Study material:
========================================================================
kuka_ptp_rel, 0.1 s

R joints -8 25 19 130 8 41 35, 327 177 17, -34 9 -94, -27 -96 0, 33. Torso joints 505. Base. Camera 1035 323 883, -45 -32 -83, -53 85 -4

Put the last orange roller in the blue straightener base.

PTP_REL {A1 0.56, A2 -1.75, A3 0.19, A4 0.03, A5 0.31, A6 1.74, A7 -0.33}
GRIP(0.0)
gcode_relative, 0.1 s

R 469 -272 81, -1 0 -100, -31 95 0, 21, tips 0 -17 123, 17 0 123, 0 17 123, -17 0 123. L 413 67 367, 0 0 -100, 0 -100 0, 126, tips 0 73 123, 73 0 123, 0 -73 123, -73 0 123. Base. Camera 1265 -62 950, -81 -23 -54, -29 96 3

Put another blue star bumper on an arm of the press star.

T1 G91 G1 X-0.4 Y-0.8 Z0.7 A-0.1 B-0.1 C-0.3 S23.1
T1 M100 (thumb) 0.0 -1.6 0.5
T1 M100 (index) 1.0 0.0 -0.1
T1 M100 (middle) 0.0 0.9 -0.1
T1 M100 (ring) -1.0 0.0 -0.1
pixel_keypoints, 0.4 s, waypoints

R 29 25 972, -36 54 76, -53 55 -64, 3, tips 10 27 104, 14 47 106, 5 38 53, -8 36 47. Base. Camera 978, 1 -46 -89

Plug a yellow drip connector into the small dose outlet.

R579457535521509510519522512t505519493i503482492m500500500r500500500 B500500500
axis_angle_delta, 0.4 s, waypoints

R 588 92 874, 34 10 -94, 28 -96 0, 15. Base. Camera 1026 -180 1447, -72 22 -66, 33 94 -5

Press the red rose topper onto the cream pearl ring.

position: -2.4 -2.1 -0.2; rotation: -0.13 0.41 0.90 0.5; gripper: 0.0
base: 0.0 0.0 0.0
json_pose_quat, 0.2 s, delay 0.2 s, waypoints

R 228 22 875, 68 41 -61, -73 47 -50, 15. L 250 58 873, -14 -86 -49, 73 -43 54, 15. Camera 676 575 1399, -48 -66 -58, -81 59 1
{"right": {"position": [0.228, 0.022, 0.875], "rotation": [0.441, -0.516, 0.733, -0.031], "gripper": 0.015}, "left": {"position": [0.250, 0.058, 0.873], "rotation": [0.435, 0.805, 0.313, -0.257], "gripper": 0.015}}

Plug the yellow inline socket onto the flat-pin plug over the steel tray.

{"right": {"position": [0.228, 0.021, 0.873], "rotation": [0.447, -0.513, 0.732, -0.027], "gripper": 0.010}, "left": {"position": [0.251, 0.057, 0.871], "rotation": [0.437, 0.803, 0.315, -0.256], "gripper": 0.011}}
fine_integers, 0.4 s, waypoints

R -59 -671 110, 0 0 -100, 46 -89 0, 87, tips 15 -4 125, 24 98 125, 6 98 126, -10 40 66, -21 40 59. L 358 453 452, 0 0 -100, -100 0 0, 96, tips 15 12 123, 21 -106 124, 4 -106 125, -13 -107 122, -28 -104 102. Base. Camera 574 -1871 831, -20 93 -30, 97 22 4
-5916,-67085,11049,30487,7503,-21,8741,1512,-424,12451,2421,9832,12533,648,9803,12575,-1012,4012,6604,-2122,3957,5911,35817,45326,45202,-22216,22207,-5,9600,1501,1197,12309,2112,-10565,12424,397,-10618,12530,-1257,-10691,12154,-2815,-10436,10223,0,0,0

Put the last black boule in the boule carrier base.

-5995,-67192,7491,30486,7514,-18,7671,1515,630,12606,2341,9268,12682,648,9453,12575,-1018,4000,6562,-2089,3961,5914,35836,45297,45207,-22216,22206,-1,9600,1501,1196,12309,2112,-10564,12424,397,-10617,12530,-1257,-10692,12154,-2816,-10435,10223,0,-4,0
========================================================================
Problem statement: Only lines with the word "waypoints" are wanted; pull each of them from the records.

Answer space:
pixel_keypoints, 0.4 s, waypoints
axis_angle_delta, 0.4 s, waypoints
json_pose_quat, 0.2 s, delay 0.2 s, waypoints
fine_integers, 0.4 s, waypoints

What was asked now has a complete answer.